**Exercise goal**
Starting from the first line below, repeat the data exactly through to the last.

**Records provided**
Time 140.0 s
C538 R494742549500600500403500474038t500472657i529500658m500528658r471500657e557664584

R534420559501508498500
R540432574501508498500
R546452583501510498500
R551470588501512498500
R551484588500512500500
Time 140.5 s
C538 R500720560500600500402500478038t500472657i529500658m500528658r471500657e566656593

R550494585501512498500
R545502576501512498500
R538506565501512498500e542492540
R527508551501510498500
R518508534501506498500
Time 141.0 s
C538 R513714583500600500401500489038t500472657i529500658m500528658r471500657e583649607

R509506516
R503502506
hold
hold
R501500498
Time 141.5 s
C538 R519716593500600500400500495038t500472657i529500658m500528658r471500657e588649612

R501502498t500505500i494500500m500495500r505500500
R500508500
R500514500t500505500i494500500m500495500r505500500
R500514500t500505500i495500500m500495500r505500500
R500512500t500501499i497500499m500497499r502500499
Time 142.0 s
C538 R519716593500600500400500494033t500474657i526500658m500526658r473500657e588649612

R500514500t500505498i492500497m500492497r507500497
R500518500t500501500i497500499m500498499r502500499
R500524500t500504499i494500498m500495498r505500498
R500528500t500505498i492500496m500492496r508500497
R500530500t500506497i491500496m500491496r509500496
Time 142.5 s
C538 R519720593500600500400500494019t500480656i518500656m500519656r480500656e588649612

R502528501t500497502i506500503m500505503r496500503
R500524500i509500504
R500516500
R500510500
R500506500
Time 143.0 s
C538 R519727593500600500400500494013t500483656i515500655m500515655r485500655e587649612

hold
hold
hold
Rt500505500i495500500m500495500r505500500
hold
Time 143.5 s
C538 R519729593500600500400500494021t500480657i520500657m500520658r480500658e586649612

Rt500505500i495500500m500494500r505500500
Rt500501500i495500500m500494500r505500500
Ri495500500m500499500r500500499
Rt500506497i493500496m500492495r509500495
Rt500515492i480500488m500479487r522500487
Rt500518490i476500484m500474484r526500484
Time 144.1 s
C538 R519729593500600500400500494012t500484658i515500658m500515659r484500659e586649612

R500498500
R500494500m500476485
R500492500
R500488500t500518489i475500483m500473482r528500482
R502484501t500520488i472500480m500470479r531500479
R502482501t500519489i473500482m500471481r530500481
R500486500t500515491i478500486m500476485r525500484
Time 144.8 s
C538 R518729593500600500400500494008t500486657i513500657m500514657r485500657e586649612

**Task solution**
Time 140.0 s
C538 R494742549500600500403500474038t500472657i529500658m500528658r471500657e557664584

R534420559501508498500
R540432574501508498500
R546452583501510498500
R551470588501512498500
R551484588500512500500
Time 140.5 s
C538 R500720560500600500402500478038t500472657i529500658m500528658r471500657e566656593

R550494585501512498500
R545502576501512498500
R538506565501512498500e542492540
R527508551501510498500
R518508534501506498500
Time 141.0 s
C538 R513714583500600500401500489038t500472657i529500658m500528658r471500657e583649607

R509506516
R503502506
hold
hold
R501500498
Time 141.5 s
C538 R519716593500600500400500495038t500472657i529500658m500528658r471500657e588649612

R501502498t500505500i494500500m500495500r505500500
R500508500
R500514500t500505500i494500500m500495500r505500500
R500514500t500505500i495500500m500495500r505500500
R500512500t500501499i497500499m500497499r502500499
Time 142.0 s
C538 R519716593500600500400500494033t500474657i526500658m500526658r473500657e588649612

R500514500t500505498i492500497m500492497r507500497
R500518500t500501500i497500499m500498499r502500499
R500524500t500504499i494500498m500495498r505500498
R500528500t500505498i492500496m500492496r508500497
R500530500t500506497i491500496m500491496r509500496
Time 142.5 s
C538 R519720593500600500400500494019t500480656i518500656m500519656r480500656e588649612

R502528501t500497502i506500503m500505503r496500503
R500524500i509500504
R500516500
R500510500
R500506500
Time 143.0 s
C538 R519727593500600500400500494013t500483656i515500655m500515655r485500655e587649612

hold
hold
hold
Rt500505500i495500500m500495500r505500500
hold
Time 143.5 s
C538 R519729593500600500400500494021t500480657i520500657m500520658r480500658e586649612

Rt500505500i495500500m500494500r505500500
Rt500501500i495500500m500494500r505500500
Ri495500500m500499500r500500499
Rt500506497i493500496m500492495r509500495
Rt500515492i480500488m500479487r522500487
Rt500518490i476500484m500474484r526500484
Time 144.1 s
C538 R519729593500600500400500494012t500484658i515500658m500515659r484500659e586649612

R500498500
R500494500m500476485
R500492500
R500488500t500518489i475500483m500473482r528500482
R502484501t500520488i472500480m500470479r531500479
R502482501t500519489i473500482m500471481r530500481
R500486500t500515491i478500486m500476485r525500484
Time 144.8 s
C538 R518729593500600500400500494008t500486657i513500657m500514657r485500657e586649612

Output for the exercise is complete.